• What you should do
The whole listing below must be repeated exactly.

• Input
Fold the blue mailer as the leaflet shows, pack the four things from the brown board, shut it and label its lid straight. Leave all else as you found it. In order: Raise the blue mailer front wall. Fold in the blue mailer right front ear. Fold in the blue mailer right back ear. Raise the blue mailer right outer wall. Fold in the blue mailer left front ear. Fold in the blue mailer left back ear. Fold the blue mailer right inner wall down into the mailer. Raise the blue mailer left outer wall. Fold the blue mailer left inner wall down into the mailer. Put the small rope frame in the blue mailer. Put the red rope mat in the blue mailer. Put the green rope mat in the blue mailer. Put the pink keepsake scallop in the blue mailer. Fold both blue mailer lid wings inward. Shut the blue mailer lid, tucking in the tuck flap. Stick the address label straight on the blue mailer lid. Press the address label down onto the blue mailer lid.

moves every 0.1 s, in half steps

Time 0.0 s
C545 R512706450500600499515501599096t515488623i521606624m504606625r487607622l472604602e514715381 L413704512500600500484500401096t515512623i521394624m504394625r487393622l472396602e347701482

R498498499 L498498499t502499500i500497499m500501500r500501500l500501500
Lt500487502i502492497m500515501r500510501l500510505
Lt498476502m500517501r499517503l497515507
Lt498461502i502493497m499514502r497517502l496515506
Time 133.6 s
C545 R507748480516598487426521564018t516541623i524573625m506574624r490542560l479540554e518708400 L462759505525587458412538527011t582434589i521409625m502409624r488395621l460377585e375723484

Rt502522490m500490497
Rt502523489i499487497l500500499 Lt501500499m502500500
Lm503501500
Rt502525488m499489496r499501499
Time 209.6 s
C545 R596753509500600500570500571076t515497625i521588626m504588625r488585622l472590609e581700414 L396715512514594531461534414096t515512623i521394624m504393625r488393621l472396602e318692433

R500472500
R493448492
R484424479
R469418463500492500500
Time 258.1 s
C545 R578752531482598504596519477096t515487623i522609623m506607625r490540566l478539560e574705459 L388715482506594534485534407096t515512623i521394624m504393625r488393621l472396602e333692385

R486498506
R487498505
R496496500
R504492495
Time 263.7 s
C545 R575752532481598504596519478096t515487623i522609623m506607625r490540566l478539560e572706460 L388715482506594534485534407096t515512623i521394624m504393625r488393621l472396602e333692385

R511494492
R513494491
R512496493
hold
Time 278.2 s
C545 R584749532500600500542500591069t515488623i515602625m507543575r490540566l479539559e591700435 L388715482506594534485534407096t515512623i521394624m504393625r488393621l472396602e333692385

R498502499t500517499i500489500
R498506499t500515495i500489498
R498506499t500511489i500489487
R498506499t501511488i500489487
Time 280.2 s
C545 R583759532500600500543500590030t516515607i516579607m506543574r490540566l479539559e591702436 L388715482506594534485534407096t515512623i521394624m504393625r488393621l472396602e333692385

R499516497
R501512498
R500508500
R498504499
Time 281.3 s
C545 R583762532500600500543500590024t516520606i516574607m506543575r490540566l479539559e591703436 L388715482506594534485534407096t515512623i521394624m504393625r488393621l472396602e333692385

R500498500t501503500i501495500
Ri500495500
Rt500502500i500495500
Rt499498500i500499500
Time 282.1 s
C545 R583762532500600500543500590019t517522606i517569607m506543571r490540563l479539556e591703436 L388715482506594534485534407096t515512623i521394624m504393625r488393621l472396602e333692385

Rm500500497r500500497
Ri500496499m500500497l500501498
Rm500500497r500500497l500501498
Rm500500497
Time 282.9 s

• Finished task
Fold the blue mailer as the leaflet shows, pack the four things from the brown board, shut it and label its lid straight. Leave all else as you found it. In order: Raise the blue mailer front wall. Fold in the blue mailer right front ear. Fold in the blue mailer right back ear. Raise the blue mailer right outer wall. Fold in the blue mailer left front ear. Fold in the blue mailer left back ear. Fold the blue mailer right inner wall down into the mailer. Raise the blue mailer left outer wall. Fold the blue mailer left inner wall down into the mailer. Put the small rope frame in the blue mailer. Put the red rope mat in the blue mailer. Put the green rope mat in the blue mailer. Put the pink keepsake scallop in the blue mailer. Fold both blue mailer lid wings inward. Shut the blue mailer lid, tucking in the tuck flap. Stick the address label straight on the blue mailer lid. Press the address label down onto the blue mailer lid.

moves every 0.1 s, in half steps

Time 0.0 s
C545 R512706450500600499515501599096t515488623i521606624m504606625r487607622l472604602e514715381 L413704512500600500484500401096t515512623i521394624m504394625r487393622l472396602e347701482

R498498499 L498498499t502499500i500497499m500501500r500501500l500501500
Lt500487502i502492497m500515501r500510501l500510505
Lt498476502m500517501r499517503l497515507
Lt498461502i502493497m499514502r497517502l496515506
Time 133.6 s
C545 R507748480516598487426521564018t516541623i524573625m506574624r490542560l479540554e518708400 L462759505525587458412538527011t582434589i521409625m502409624r488395621l460377585e375723484

Rt502522490m500490497
Rt502523489i499487497l500500499 Lt501500499m502500500
Lm503501500
Rt502525488m499489496r499501499
Time 209.6 s
C545 R596753509500600500570500571076t515497625i521588626m504588625r488585622l472590609e581700414 L396715512514594531461534414096t515512623i521394624m504393625r488393621l472396602e318692433

R500472500
R493448492
R484424479
R469418463500492500500
Time 258.1 s
C545 R578752531482598504596519477096t515487623i522609623m506607625r490540566l478539560e574705459 L388715482506594534485534407096t515512623i521394624m504393625r488393621l472396602e333692385

R486498506
R487498505
R496496500
R504492495
Time 263.7 s
C545 R575752532481598504596519478096t515487623i522609623m506607625r490540566l478539560e572706460 L388715482506594534485534407096t515512623i521394624m504393625r488393621l472396602e333692385

R511494492
R513494491
R512496493
hold
Time 278.2 s
C545 R584749532500600500542500591069t515488623i515602625m507543575r490540566l479539559e591700435 L388715482506594534485534407096t515512623i521394624m504393625r488393621l472396602e333692385

R498502499t500517499i500489500
R498506499t500515495i500489498
R498506499t500511489i500489487
R498506499t501511488i500489487
Time 280.2 s
C545 R583759532500600500543500590030t516515607i516579607m506543574r490540566l479539559e591702436 L388715482506594534485534407096t515512623i521394624m504393625r488393621l472396602e333692385

R499516497
R501512498
R500508500
R498504499
Time 281.3 s
C545 R583762532500600500543500590024t516520606i516574607m506543575r490540566l479539559e591703436 L388715482506594534485534407096t515512623i521394624m504393625r488393621l472396602e333692385

R500498500t501503500i501495500
Ri500495500
Rt500502500i500495500
Rt499498500i500499500
Time 282.1 s
C545 R583762532500600500543500590019t517522606i517569607m506543571r490540563l479539556e591703436 L388715482506594534485534407096t515512623i521394624m504393625r488393621l472396602e333692385

Rm500500497r500500497
Ri500496499m500500497l500501498
Rm500500497r500500497l500501498
Rm500500497
Time 282.9 s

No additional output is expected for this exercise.